So yesterday I was talking to madre, and she was getting kind of frustrated because I was being kind of vague about my plans to visit and so it just kind of slipped out: I told her about A. I didn't intend to, but at the same time I wanted her to know. I mean, my mom's pretty awesome. She's like a friend to me.
So of course she immediately understood. And I was feeling pretty good. And then she had to go all parental and told me to "be safe."
First off, we're nowhere NEAR that point. We haven't even been on a date. We, like, just figured out how to somewhat-flirt with each other.
And second, I SOOO do not want to talk to her about that. Ever. She's cool and I'll talk to her about my relationships, but never about THAT.
(Sidenote: I was at the campus health center this morning and I DID pick up a couple of complimentary condoms. Just in case. Boy is my mom good at getting into my head!)
^^^ huh. These actually kind of work as a collection.
Anyway, then our convo ended up heading in another direction: to H. She knows him somewhat because she's met him on multiple occasions, and she just gets people like him.
Anyhow, she started talking about how he was smitten with me and how she'd been able to tell from the start.
And how when I called him on it in a poem I wrote and read at a rather large gathering, he was embarassed but it made him even more interested.
And she's not a bullsh*tter.
So, in way, this kind of made my life. I mean, it was nice to get some confirmation that I'm NOT crazy, and that this thing-- whatever it was/ is-- was, indeed, two-sided. And that such a handsome and wonderful guy could have interest in me.
But I also wish I'd known this before-- when he was somewat available. I was too young, that's true, but what if I could have done something?
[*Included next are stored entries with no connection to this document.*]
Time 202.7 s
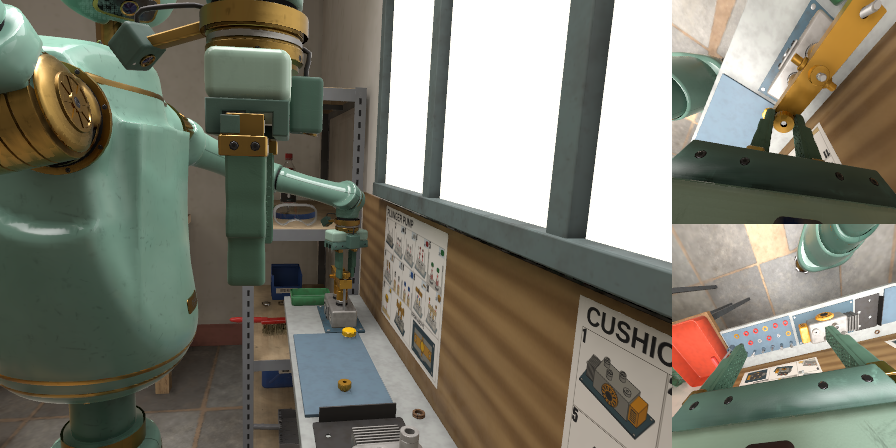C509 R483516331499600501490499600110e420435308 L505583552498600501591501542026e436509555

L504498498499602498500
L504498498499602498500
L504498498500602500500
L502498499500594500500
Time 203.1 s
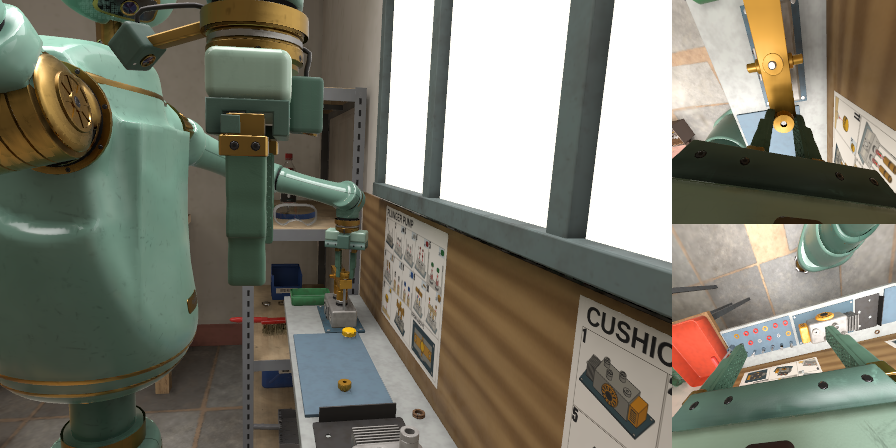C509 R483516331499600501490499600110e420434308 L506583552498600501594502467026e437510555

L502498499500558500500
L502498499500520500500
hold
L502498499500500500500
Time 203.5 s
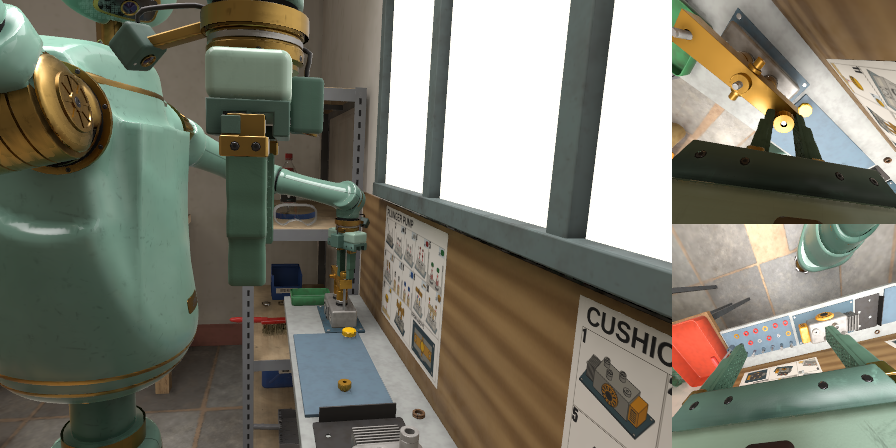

I'm glad we had that conversation, though. I'm glad I know.
And now I have A to work on. Good ol' age-appropriate A, with whom I'M smitten. With whom I'm seeing a movie tomorrow (even though it's not a date), and who, in his shy, little way, has expressed interest. I think. (Though obviously I was underestimating H's interest. I always assumed he just thought I was kind of cute and pretty interesting.)
Gosh, I'm nervous.
He's leaving on a short trip in a couple of weeks, so I wanna make a move. And since I've become a somewhat impatient person, I want to make a move NOW. (aka either tomorrow at/ before the movie or Friday when we're supposedly gonna be drinking)
I really, really like him. I mean, I think I'll always have SOME feelings for H, and if in the future we're ever both single...
But he's no longer the priority. And that, I think, makes all the difference.